By Arnold Pickmere
Just how low can you go with television programmes?
Who Wants to Marry a Multi-Millionaire, shown recently by the Fox network in the United States, must have come close.
That was the one in which Darva Conger, aged 34, was selected from 50 potential brides, who preened and paraded in front of a self-made millionaire who watched hidden from view.
The women introduced themselves, were asked some Dating Game-style questions, after which Darva found herself married to San Diego comic and real estate developer Rick Rockwell, 43.
The show attracted massive criticism, a big audience and produced a stampede of future applicants to the Fox Website (which crashed).

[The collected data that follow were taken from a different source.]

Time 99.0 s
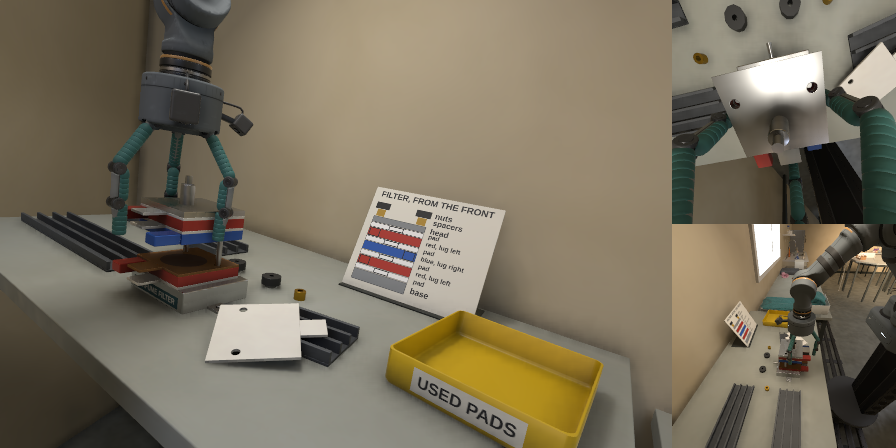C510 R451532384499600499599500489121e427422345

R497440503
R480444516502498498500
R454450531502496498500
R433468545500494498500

It didn't last of course. Pretty soon it emerged that a former fiancee of Rockwell had taken out a restraining order after claiming he beat and threatened to kill her.
A Philadelphia critic described the show as a cross between "spin the bottle and a cattle auction."

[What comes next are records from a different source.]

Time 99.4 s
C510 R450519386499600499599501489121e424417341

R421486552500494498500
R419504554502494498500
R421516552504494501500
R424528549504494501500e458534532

And the candidates who missed out, People magazine reports, were also relieved when the millionaire hove into view on their backstage monitor. The room erupted with "Whew. God forbid it was me," one contestant recounted.
Such tacky shows (to be shown on TV3 on March 31 at 7.30 pm) are blamed by the big American networks on the need to try to stop their audiences drifting to racier, no-holds barred offerings on a multitude of cable television channels.